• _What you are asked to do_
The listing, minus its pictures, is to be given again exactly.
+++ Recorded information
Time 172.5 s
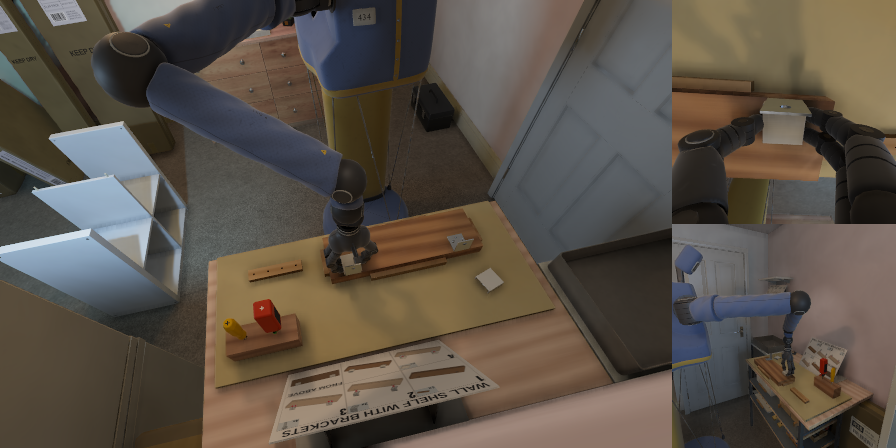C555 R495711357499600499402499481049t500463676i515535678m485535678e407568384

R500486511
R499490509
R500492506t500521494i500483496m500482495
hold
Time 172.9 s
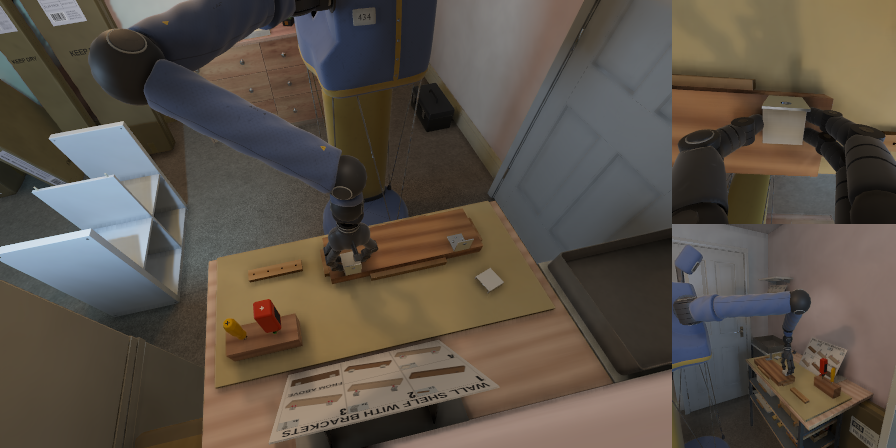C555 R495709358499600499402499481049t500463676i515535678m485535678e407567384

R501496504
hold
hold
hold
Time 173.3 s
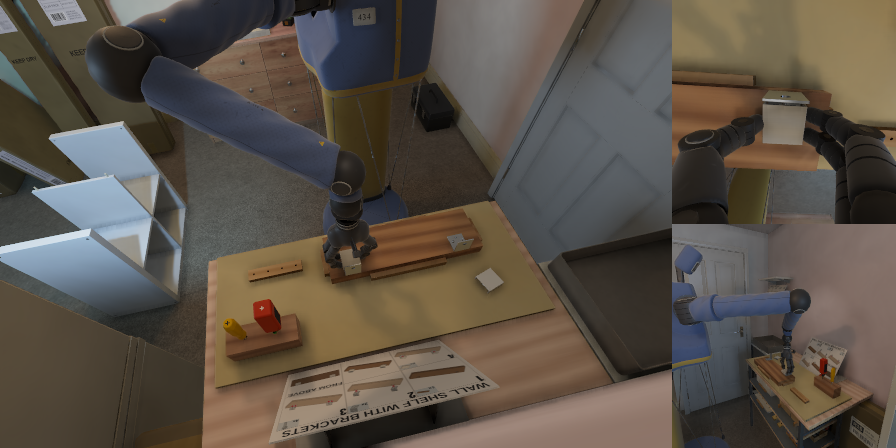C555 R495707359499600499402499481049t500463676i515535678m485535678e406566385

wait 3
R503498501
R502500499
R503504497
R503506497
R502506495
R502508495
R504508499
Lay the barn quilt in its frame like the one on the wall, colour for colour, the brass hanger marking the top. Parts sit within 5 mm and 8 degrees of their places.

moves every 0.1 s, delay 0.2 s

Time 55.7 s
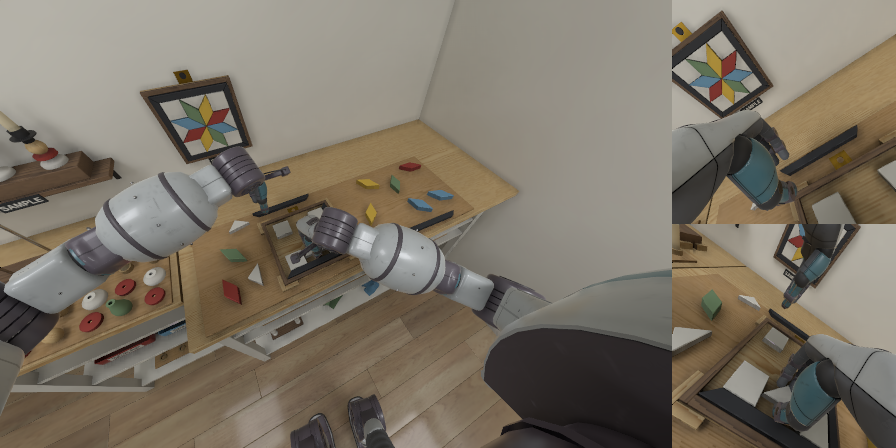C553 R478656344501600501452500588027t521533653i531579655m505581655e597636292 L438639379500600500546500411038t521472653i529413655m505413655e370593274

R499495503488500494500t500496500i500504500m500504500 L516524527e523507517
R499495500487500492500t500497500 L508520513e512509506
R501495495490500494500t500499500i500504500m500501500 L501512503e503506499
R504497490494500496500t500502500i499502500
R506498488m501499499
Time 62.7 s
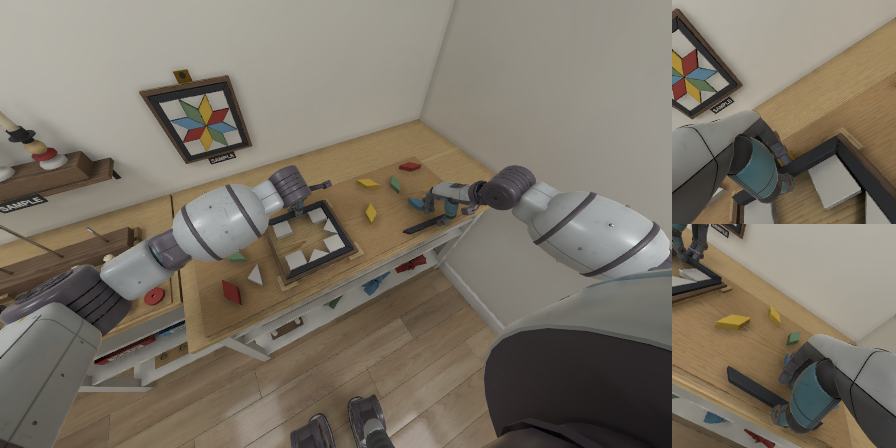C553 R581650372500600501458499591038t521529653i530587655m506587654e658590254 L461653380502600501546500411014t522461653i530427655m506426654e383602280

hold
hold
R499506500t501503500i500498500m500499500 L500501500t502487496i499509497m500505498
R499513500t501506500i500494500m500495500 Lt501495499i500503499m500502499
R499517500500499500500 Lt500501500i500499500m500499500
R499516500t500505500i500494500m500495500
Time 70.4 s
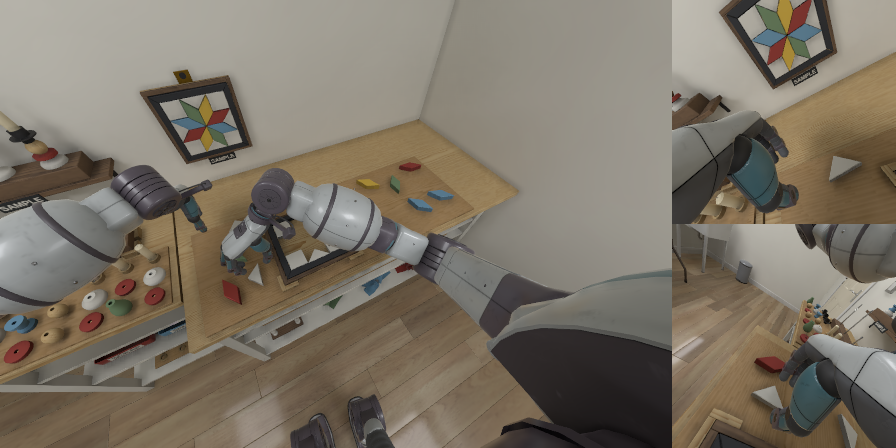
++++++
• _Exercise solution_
Time 172.5 s
C555 R495711357499600499402499481049t500463676i515535678m485535678e407568384

R500486511
R499490509
R500492506t500521494i500483496m500482495
hold
Time 172.9 s
C555 R495709358499600499402499481049t500463676i515535678m485535678e407567384

R501496504
hold
hold
hold
Time 173.3 s
C555 R495707359499600499402499481049t500463676i515535678m485535678e406566385

wait 3
R503498501
R502500499
R503504497
R503506497
R502506495
R502508495
R504508499
Lay the barn quilt in its frame like the one on the wall, colour for colour, the brass hanger marking the top. Parts sit within 5 mm and 8 degrees of their places.

moves every 0.1 s, delay 0.2 s

Time 55.7 s
C553 R478656344501600501452500588027t521533653i531579655m505581655e597636292 L438639379500600500546500411038t521472653i529413655m505413655e370593274

R499495503488500494500t500496500i500504500m500504500 L516524527e523507517
R499495500487500492500t500497500 L508520513e512509506
R501495495490500494500t500499500i500504500m500501500 L501512503e503506499
R504497490494500496500t500502500i499502500
R506498488m501499499
Time 62.7 s
C553 R581650372500600501458499591038t521529653i530587655m506587654e658590254 L461653380502600501546500411014t522461653i530427655m506426654e383602280

hold
hold
R499506500t501503500i500498500m500499500 L500501500t502487496i499509497m500505498
R499513500t501506500i500494500m500495500 Lt501495499i500503499m500502499
R499517500500499500500 Lt500501500i500499500m500499500
R499516500t500505500i500494500m500495500
Time 70.4 s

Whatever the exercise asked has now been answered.